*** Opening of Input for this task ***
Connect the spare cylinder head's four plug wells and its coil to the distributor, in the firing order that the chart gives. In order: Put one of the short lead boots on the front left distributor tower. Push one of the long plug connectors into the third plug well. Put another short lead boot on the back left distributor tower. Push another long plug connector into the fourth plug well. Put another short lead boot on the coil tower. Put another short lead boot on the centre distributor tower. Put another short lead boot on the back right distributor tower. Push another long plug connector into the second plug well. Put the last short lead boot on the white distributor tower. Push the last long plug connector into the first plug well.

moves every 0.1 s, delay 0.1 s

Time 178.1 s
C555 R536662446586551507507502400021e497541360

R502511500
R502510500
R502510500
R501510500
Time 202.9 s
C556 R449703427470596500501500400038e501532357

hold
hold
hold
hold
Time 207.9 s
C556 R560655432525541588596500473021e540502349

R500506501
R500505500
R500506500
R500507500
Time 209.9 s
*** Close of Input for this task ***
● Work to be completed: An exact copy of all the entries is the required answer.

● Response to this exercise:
Connect the spare cylinder head's four plug wells and its coil to the distributor, in the firing order that the chart gives. In order: Put one of the short lead boots on the front left distributor tower. Push one of the long plug connectors into the third plug well. Put another short lead boot on the back left distributor tower. Push another long plug connector into the fourth plug well. Put another short lead boot on the coil tower. Put another short lead boot on the centre distributor tower. Put another short lead boot on the back right distributor tower. Push another long plug connector into the second plug well. Put the last short lead boot on the white distributor tower. Push the last long plug connector into the first plug well.

moves every 0.1 s, delay 0.1 s

Time 178.1 s
C555 R536662446586551507507502400021e497541360

R502511500
R502510500
R502510500
R501510500
Time 202.9 s
C556 R449703427470596500501500400038e501532357

hold
hold
hold
hold
Time 207.9 s
C556 R560655432525541588596500473021e540502349

R500506501
R500505500
R500506500
R500507500
Time 209.9 s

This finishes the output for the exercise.